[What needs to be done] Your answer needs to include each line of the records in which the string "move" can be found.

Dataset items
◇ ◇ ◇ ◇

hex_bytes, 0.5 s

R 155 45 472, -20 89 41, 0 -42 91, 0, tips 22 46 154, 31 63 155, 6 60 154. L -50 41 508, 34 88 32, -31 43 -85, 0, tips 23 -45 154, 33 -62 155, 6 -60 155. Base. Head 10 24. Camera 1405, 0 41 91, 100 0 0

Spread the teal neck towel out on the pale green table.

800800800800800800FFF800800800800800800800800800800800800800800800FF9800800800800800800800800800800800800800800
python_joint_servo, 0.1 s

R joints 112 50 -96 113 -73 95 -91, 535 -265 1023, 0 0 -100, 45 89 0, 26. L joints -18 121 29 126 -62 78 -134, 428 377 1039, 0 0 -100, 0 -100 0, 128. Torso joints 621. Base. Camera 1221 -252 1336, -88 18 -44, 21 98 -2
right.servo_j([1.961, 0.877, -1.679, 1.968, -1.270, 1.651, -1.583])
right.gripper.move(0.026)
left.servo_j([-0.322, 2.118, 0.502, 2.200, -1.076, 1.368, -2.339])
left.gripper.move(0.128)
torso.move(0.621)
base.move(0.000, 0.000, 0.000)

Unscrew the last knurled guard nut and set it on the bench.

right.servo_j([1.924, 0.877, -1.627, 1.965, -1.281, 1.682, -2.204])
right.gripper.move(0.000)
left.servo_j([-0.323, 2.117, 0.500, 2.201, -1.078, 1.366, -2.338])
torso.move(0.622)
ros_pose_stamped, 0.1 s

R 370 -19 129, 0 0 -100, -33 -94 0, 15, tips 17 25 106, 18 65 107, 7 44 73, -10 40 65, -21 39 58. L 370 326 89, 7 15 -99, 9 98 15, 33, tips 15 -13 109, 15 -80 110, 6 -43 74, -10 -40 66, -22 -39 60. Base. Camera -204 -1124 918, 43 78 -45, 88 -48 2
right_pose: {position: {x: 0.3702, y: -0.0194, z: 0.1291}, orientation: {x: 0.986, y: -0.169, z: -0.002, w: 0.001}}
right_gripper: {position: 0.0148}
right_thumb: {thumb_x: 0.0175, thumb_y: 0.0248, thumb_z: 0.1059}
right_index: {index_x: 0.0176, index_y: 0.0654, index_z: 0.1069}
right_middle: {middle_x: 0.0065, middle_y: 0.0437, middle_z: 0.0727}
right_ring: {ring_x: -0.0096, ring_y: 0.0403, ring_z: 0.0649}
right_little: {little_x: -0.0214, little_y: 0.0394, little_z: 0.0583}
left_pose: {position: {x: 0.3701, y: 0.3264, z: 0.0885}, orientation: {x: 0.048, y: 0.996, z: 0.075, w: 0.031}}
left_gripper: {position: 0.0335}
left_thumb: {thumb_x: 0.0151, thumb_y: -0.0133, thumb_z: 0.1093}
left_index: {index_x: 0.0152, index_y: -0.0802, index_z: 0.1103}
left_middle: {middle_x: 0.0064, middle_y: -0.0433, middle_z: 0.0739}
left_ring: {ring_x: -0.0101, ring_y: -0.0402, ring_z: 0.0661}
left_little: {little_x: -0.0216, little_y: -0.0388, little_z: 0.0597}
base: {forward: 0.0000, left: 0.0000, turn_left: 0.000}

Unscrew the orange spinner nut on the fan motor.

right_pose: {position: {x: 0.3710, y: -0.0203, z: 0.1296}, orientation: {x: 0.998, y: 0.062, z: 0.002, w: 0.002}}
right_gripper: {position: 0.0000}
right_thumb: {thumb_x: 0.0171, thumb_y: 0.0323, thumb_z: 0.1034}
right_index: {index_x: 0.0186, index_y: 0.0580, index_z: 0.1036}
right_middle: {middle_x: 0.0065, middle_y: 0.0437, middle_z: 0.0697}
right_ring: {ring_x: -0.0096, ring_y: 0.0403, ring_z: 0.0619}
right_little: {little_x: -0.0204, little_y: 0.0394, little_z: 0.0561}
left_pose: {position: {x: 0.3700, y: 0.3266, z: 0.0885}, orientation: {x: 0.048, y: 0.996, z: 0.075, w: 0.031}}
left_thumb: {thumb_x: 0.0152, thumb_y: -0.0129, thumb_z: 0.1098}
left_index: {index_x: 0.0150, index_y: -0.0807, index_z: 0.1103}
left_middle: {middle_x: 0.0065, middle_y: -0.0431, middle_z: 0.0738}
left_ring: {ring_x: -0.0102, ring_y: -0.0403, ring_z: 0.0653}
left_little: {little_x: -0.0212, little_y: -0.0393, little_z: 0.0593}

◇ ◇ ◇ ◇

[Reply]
right.gripper.move(0.026)
left.gripper.move(0.128)
torso.move(0.621)
base.move(0.000, 0.000, 0.000)
right.gripper.move(0.000)
torso.move(0.622)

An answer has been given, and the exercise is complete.